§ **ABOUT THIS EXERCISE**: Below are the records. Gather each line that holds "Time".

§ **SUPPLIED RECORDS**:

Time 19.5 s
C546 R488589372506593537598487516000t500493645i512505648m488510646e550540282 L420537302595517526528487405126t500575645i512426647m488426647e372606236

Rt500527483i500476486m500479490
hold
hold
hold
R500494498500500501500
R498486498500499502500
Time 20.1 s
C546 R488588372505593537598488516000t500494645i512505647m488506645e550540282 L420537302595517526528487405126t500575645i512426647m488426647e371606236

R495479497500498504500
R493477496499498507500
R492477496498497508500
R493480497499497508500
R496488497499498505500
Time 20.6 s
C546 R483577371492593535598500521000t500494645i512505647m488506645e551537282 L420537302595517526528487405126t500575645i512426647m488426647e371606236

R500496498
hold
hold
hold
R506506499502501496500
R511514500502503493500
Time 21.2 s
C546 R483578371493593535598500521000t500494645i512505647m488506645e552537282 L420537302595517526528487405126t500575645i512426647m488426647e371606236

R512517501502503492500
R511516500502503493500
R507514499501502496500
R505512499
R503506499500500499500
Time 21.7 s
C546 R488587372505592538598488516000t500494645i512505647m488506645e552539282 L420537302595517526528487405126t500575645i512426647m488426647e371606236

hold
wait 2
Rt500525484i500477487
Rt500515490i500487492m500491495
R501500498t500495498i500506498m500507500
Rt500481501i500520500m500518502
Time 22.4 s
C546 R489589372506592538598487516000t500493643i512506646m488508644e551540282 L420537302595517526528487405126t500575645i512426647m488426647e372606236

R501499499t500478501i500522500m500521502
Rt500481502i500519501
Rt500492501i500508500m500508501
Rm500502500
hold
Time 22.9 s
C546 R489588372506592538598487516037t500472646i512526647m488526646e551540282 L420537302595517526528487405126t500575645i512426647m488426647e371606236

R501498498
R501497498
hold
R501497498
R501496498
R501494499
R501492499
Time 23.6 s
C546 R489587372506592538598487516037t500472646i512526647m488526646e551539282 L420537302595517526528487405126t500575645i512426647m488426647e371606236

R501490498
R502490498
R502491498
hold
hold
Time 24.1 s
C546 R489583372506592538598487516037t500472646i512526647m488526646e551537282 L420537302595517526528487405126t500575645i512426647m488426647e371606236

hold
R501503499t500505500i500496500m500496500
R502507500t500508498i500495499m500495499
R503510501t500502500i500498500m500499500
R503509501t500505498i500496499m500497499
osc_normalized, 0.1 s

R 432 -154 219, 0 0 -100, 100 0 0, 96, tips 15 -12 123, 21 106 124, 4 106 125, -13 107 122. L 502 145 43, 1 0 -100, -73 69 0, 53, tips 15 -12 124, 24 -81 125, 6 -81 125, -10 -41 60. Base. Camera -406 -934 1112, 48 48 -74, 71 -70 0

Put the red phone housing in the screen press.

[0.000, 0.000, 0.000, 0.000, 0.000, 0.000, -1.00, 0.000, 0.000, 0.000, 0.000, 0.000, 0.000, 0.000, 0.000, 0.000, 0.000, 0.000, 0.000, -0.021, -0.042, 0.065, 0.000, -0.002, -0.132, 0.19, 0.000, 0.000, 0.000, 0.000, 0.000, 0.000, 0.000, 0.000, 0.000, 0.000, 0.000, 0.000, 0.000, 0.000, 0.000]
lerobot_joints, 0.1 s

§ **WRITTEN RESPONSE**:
Time 19.5 s
Time 20.1 s
Time 20.6 s
Time 21.2 s
Time 21.7 s
Time 22.4 s
Time 22.9 s
Time 23.6 s
Time 24.1 s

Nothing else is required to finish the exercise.